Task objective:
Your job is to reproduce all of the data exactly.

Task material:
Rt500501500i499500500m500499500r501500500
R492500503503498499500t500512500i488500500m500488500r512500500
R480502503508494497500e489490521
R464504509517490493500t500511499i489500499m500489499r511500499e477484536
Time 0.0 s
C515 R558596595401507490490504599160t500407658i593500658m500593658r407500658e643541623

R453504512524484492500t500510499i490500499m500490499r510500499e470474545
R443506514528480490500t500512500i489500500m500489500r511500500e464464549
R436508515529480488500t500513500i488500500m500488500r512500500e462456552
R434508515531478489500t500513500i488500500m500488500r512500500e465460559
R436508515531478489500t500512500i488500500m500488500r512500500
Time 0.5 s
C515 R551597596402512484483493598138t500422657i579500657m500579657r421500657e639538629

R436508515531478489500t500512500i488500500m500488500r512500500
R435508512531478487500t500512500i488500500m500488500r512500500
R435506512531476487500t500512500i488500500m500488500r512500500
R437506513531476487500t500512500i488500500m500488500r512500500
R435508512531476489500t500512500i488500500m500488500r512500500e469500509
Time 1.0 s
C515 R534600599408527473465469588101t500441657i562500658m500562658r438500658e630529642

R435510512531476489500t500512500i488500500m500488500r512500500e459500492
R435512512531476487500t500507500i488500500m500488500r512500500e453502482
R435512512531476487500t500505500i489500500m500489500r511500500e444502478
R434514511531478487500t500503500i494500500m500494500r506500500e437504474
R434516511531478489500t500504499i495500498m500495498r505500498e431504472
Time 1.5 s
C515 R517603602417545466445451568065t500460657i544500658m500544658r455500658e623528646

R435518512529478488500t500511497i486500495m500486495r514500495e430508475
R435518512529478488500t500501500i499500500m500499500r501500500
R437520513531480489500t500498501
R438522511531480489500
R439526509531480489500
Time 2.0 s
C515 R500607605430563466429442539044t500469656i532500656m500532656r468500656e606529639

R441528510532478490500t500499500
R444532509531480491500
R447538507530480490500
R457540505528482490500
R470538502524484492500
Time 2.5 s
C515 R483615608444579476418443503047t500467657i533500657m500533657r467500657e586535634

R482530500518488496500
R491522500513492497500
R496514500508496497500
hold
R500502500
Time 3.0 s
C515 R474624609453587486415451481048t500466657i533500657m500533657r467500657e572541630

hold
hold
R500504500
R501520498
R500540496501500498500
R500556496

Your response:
Rt500501500i499500500m500499500r501500500
R492500503503498499500t500512500i488500500m500488500r512500500
R480502503508494497500e489490521
R464504509517490493500t500511499i489500499m500489499r511500499e477484536
Time 0.0 s
C515 R558596595401507490490504599160t500407658i593500658m500593658r407500658e643541623

R453504512524484492500t500510499i490500499m500490499r510500499e470474545
R443506514528480490500t500512500i489500500m500489500r511500500e464464549
R436508515529480488500t500513500i488500500m500488500r512500500e462456552
R434508515531478489500t500513500i488500500m500488500r512500500e465460559
R436508515531478489500t500512500i488500500m500488500r512500500
Time 0.5 s
C515 R551597596402512484483493598138t500422657i579500657m500579657r421500657e639538629

R436508515531478489500t500512500i488500500m500488500r512500500
R435508512531478487500t500512500i488500500m500488500r512500500
R435506512531476487500t500512500i488500500m500488500r512500500
R437506513531476487500t500512500i488500500m500488500r512500500
R435508512531476489500t500512500i488500500m500488500r512500500e469500509
Time 1.0 s
C515 R534600599408527473465469588101t500441657i562500658m500562658r438500658e630529642

R435510512531476489500t500512500i488500500m500488500r512500500e459500492
R435512512531476487500t500507500i488500500m500488500r512500500e453502482
R435512512531476487500t500505500i489500500m500489500r511500500e444502478
R434514511531478487500t500503500i494500500m500494500r506500500e437504474
R434516511531478489500t500504499i495500498m500495498r505500498e431504472
Time 1.5 s
C515 R517603602417545466445451568065t500460657i544500658m500544658r455500658e623528646

R435518512529478488500t500511497i486500495m500486495r514500495e430508475
R435518512529478488500t500501500i499500500m500499500r501500500
R437520513531480489500t500498501
R438522511531480489500
R439526509531480489500
Time 2.0 s
C515 R500607605430563466429442539044t500469656i532500656m500532656r468500656e606529639

R441528510532478490500t500499500
R444532509531480491500
R447538507530480490500
R457540505528482490500
R470538502524484492500
Time 2.5 s
C515 R483615608444579476418443503047t500467657i533500657m500533657r467500657e586535634

R482530500518488496500
R491522500513492497500
R496514500508496497500
hold
R500502500
Time 3.0 s
C515 R474624609453587486415451481048t500466657i533500657m500533657r467500657e572541630

hold
hold
R500504500
R501520498
R500540496501500498500
R500556496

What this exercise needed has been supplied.